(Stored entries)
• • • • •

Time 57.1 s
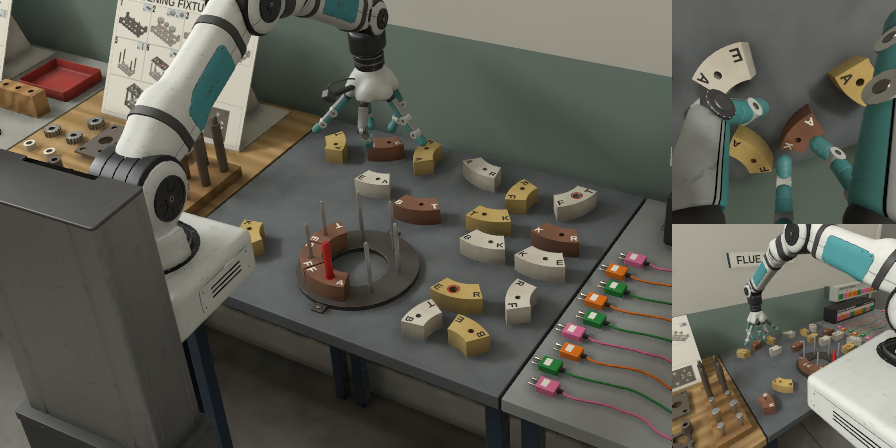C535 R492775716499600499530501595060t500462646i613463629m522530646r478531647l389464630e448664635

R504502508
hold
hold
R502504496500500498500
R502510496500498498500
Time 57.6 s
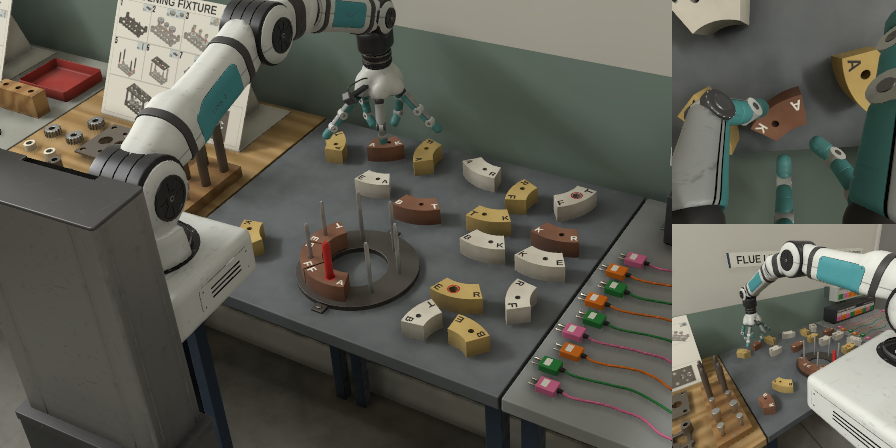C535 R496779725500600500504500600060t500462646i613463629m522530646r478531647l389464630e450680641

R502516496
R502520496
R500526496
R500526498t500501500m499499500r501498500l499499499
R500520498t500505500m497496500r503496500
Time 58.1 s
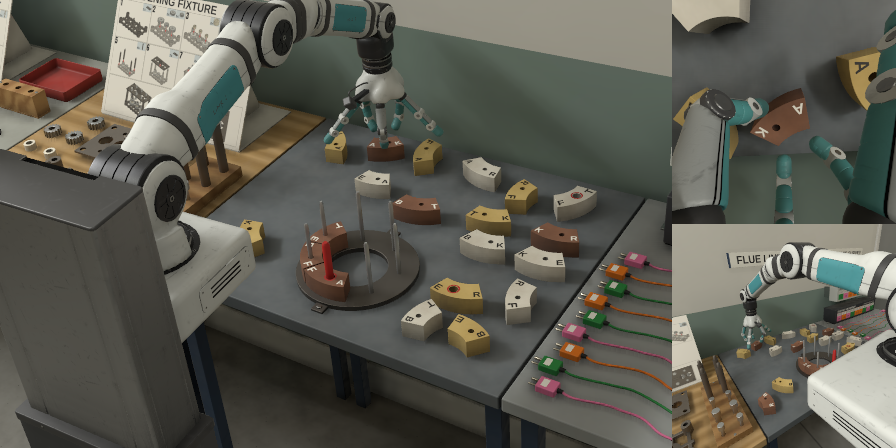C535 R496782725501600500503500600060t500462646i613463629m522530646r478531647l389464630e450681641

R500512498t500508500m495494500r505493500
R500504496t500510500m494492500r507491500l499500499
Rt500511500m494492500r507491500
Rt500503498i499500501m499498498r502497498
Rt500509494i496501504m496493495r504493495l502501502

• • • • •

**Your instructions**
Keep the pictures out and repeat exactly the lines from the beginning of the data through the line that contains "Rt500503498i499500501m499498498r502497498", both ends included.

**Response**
Time 57.1 s
C535 R492775716499600499530501595060t500462646i613463629m522530646r478531647l389464630e448664635

R504502508
hold
hold
R502504496500500498500
R502510496500498498500
Time 57.6 s
C535 R496779725500600500504500600060t500462646i613463629m522530646r478531647l389464630e450680641

R502516496
R502520496
R500526496
R500526498t500501500m499499500r501498500l499499499
R500520498t500505500m497496500r503496500
Time 58.1 s
C535 R496782725501600500503500600060t500462646i613463629m522530646r478531647l389464630e450681641

R500512498t500508500m495494500r505493500
R500504496t500510500m494492500r507491500l499500499
Rt500511500m494492500r507491500
Rt500503498i499500501m499498498r502497498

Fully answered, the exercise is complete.